An explicit block parameter may be used with the bounding_box
method:
textangle = reader.bounding_box do |r|
r.below /electricity/i
r.left_of "Total ($)"
end
textangle.text
=> [['string','string'],['string']] # array of rows, each row is an array of text elements in the row
By default, the bounding_box
method makes exclusive selection (i.e. not including the
region limits).
To specify an inclusive region, use the inclusive!
command:
textangle = reader.bounding_box do
inclusive!
below /electricity/i
left_of "Total ($)"
end
Alternatively, set inclusive
to true:
textangle = reader.bounding_box do
inclusive true
below /electricity/i
left_of "Total ($)"
end
Or with a block parameter, you may also assign inclusive
to true:
textangle = reader.bounding_box do |r|
r.inclusive = true
r.below /electricity/i
r.left_of "Total ($)"
end
If you know (or can calculate) the x,y positions of the required text region, you can extract the region's text using the text_in_region
method.
text = reader.text_in_region(
10, # minimum x (left-most)
900, # maximum x (right-most)
200, # minimum y (top-most)
400, # maximum y (bottom-most)
false # inclusive of x/y position if true (default false)
)
=> [['string','string'],['string']] # array of rows, each row is an array of text elements in the row
Note that the x,y origin is at the top-left.

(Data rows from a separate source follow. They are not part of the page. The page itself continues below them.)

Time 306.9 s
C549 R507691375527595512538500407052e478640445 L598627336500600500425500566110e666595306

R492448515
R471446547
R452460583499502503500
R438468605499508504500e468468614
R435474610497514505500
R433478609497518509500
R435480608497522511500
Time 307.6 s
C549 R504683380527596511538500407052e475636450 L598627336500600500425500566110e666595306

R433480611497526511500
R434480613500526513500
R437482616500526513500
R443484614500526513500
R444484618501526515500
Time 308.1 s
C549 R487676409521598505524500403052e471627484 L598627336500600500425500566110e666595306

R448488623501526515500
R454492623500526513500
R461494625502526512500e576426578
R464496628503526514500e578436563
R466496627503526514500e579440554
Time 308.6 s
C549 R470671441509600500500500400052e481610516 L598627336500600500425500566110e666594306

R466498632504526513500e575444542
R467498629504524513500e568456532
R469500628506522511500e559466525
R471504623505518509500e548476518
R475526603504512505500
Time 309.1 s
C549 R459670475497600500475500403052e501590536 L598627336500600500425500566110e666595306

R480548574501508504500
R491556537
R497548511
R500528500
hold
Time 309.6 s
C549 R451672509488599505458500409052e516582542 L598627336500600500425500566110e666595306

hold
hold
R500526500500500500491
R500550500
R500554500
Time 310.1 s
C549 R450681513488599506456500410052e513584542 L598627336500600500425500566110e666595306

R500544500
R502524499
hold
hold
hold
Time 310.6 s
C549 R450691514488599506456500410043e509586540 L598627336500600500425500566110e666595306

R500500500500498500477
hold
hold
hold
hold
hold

This differs from how it works in PDF::Reader::Turtletext, where the origin was bottom-left of the page.
If you are doing low-level text extraction with text_in_region
for example,
it is usually necessary to locate specific text to provide a positional reference.
Use the text_position
method to locate text by exact or partial match.
It returns a Hash of x/y co-ordinates that is the bottom-left corner of the text.
text_by_exact_match = reader.text_position("Transaction Table")
=> { :x => 10.0, :y => 600.0 }
text_by_regex_match = reader.text_position(/transaction summary/i)
=> { :x => 10.0, :y => 300.0 }
Note: in the case of multiple matches, only the first match is returned.
After checking out the repo, run bin/setup
to install dependencies. Then, run rake spec
to run the tests. You can also run bin/console
for an interactive prompt that will allow you to experiment.
To install this gem onto your local machine, run bundle exec rake install
. To release a new version, update the version number in version.rb
, and then run bundle exec rake release
, which will create a git tag for the version, push git commits and tags, and push the .gem
file to rubygems.org.
- Check issue tracker if someone is working on what you plan to work on
- Fork project
- Create new branch
- Make changes in new branch
- Submit pull request
The gem is available as open source under the terms of the MIT License.
- Paul Gallagher, creator of the PDF::Reader::Turtletext gem, from which large sections of this gem was copied/modified from.